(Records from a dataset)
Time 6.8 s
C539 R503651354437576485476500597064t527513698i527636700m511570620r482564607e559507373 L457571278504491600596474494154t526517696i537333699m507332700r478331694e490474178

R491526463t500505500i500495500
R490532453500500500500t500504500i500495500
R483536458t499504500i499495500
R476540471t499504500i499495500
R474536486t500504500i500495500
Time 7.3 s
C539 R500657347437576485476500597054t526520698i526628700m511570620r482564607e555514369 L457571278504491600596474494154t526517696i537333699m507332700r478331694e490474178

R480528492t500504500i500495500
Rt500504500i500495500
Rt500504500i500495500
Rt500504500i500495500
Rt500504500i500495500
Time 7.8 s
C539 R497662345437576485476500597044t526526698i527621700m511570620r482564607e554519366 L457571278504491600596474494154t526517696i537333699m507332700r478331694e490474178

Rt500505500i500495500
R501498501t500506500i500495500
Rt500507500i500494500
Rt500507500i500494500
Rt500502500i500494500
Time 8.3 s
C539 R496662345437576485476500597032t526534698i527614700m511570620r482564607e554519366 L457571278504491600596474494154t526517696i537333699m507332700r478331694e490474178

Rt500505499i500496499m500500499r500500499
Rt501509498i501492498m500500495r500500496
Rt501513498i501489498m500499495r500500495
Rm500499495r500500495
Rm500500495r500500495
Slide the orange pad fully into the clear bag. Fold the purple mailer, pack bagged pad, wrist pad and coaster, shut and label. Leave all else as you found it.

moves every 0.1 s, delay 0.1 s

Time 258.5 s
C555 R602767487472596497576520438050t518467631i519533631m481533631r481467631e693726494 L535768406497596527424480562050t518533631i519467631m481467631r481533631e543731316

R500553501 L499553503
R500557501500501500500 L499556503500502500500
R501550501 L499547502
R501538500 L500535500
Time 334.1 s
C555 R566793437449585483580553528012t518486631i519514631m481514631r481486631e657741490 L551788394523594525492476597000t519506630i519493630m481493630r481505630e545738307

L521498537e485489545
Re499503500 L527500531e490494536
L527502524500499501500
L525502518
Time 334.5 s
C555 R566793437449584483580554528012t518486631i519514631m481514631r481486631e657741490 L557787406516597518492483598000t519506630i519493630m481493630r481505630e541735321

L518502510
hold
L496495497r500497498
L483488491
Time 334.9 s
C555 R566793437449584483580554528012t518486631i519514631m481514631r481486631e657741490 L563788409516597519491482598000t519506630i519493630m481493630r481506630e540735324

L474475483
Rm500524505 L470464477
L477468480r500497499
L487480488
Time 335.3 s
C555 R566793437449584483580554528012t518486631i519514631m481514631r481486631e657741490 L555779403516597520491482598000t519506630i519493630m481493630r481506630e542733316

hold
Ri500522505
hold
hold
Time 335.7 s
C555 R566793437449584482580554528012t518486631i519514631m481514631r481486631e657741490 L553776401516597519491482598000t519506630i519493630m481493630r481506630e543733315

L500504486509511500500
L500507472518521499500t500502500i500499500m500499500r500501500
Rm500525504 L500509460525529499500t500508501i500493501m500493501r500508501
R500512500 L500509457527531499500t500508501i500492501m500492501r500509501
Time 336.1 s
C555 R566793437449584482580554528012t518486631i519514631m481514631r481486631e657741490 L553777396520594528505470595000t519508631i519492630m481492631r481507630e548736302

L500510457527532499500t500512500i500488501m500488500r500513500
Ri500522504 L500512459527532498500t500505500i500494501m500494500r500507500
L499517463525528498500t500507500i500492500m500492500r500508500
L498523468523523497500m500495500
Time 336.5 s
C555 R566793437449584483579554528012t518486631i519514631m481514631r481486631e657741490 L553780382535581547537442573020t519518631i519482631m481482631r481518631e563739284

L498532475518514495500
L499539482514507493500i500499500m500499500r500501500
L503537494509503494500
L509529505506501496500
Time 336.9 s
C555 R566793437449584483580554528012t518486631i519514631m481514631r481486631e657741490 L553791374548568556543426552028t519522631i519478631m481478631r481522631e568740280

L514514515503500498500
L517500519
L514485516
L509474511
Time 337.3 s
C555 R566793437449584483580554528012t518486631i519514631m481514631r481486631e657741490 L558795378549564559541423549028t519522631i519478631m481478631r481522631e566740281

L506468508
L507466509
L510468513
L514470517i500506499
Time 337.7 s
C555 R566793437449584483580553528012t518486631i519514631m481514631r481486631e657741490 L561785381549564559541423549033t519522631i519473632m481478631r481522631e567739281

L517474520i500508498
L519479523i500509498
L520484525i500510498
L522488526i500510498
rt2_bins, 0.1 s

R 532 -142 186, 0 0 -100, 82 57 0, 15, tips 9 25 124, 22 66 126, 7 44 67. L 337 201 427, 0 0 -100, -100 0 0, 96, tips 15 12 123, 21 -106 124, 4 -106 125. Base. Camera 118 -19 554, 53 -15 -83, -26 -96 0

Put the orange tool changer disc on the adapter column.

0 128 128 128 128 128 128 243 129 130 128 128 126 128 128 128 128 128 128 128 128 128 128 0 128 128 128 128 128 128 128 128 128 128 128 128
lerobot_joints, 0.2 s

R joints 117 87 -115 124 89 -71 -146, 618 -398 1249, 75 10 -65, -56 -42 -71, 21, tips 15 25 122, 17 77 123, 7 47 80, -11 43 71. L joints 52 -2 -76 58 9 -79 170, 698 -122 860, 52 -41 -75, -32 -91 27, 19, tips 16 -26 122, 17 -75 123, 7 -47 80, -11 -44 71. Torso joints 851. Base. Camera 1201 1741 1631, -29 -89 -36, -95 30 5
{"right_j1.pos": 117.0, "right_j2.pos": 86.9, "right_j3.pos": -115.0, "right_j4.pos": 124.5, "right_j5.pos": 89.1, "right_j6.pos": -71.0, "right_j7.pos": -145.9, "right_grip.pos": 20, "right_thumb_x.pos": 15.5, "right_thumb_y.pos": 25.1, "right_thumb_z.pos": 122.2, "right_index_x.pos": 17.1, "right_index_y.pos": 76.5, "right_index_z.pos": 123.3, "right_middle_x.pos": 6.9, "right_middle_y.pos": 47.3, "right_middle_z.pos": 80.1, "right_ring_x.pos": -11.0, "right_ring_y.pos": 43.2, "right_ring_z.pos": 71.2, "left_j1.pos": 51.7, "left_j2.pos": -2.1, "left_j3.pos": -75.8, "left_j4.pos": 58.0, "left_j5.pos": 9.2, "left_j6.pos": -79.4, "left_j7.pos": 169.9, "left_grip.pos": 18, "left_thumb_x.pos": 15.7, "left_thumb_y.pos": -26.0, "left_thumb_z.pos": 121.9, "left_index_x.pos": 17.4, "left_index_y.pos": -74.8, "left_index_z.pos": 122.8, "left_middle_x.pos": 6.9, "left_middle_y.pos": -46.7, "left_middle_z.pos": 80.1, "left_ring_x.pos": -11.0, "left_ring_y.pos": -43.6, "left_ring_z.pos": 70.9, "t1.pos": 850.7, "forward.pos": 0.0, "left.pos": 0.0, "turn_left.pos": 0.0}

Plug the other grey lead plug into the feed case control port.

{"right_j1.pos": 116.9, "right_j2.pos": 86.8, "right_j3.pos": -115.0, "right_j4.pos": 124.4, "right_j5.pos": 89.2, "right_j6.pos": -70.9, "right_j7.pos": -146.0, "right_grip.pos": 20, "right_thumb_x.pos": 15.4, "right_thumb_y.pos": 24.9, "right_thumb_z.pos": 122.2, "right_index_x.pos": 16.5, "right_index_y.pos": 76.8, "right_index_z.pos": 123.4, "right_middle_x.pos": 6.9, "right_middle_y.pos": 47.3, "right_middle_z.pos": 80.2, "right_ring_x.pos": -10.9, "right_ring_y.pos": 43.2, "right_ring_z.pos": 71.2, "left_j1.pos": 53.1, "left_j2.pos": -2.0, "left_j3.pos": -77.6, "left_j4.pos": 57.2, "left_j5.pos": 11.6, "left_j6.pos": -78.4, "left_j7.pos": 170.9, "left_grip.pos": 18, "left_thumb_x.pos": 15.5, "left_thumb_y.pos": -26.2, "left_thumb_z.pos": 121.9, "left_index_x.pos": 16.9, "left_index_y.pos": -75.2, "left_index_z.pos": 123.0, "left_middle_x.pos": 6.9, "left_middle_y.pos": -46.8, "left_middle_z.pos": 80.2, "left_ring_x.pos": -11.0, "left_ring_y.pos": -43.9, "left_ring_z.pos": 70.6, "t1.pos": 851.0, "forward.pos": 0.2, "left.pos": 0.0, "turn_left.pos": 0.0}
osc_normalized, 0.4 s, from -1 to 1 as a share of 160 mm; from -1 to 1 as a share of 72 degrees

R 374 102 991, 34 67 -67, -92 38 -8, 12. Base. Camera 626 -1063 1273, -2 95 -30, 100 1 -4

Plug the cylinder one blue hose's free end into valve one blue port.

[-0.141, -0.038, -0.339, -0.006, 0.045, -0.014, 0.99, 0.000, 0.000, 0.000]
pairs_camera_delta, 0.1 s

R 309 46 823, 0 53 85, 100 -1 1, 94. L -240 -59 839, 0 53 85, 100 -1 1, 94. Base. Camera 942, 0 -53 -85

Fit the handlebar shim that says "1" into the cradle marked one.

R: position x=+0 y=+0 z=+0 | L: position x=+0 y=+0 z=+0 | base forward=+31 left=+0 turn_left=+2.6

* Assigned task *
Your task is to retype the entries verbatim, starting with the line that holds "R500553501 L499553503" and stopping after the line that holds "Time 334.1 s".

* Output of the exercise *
R500553501 L499553503
R500557501500501500500 L499556503500502500500
R501550501 L499547502
R501538500 L500535500
Time 334.1 s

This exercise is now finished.